Однажды, когда Сильви стирала простыни Жанны Мориак в стылой воде Сены, руки девушки окоченели настолько, что она разрыдалась, – а проходивший мимо мужчина предложил ей пять су, если она удовлетворит его губами.

Девушка молча покачала головой и вернулась к стирке, а мужчина ушел.

Сильви же продолжала думать. Пять су, шестьдесят денье, четверть ливра. На эти деньги можно купить вязанку хвороста, свиную ногу и хлеба на неделю. Всего-то и требуется, что взять в рот мужской член. Что может быть хуже того положения, в каком они с матерью очутились сейчас? Конечно, это грешно, однако о грехе забываешь, когда твои руки так замерзли, что, кажется, вот-вот отвалятся.

Девушка отнесла простыни домой и развесила в комнате на просушку. Последние запасы дров почти иссякли; завтра она уже не сможет просушить постиранное белье, а даже протестанты не захотят платить, если она принесет им сырые простыни.

Той ночью ей не спалось. Она лежала и думала, польстится ли на нее хоть кто-нибудь. Даже Пьер всего лишь притворялся, что она ему нравится. Сильви никогда не считала себя красавицей, а теперь вдобавок исхудала и давно не мылась. Но тот мужчина на набережной был как будто не против; быть может, найдутся и другие.

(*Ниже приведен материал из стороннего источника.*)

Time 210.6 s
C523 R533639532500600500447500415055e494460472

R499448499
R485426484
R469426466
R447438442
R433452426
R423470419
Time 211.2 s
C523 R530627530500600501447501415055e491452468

Поутру она купила на последние деньги два яйца. Растопила очаг последними дровами, поджарила яйца, по одному себе и матери, и разделила с Изабель черствый хлеб, купленный еще на прошлой неделе. Больше еды не осталось. Теперь они умрут голодной смертью.

На все милость Божья, говорят протестанты. Какая же это милость?

Сильви расчесала волосы и умылась. Зеркала в доме не было, поэтому она не знала, как выглядит, могла лишь догадываться. Вывернула наизнанку теплые чулки, чтобы те казались менее грязными. И вышла на улицу.

Она не очень-то представляла, что делать. Прошлась по улице, но никто не сделал ей нескромного предложения. И то сказать, с какой бы стати? Это ей самой нужно предлагать себя мужчинам. Сильви попыталась улыбаться встречным, но на нее не обращали внимания, проходили мимо, не задерживаясь. Одному она осмелилась сказать: «Я вас утешу за пять су», но он как будто разозлился и поспешил уйти. Наверное, стоило бы обнажить грудь, но слишком уж холодно.

Сильви заметила молодую женщину в старой красной накидке, спешившую по улице с хорошо одетым мужчиной средних лет; женщина держала этого мужчину за руку, словно опасаясь, что тот убежит. Женщина сурово поглядела на Сильви, как если бы признала в ней соперницу. Сильви была бы не прочь поговорить с нею, но женщина настойчиво двигалась в известном ей направлении, ведя за собой мужчину; девушка услышала, как она сказала своему спутнику: «Это прямо за углом, дорогуша». Выходит, мало завлечь кавалера, нужно еще куда-то его отвести.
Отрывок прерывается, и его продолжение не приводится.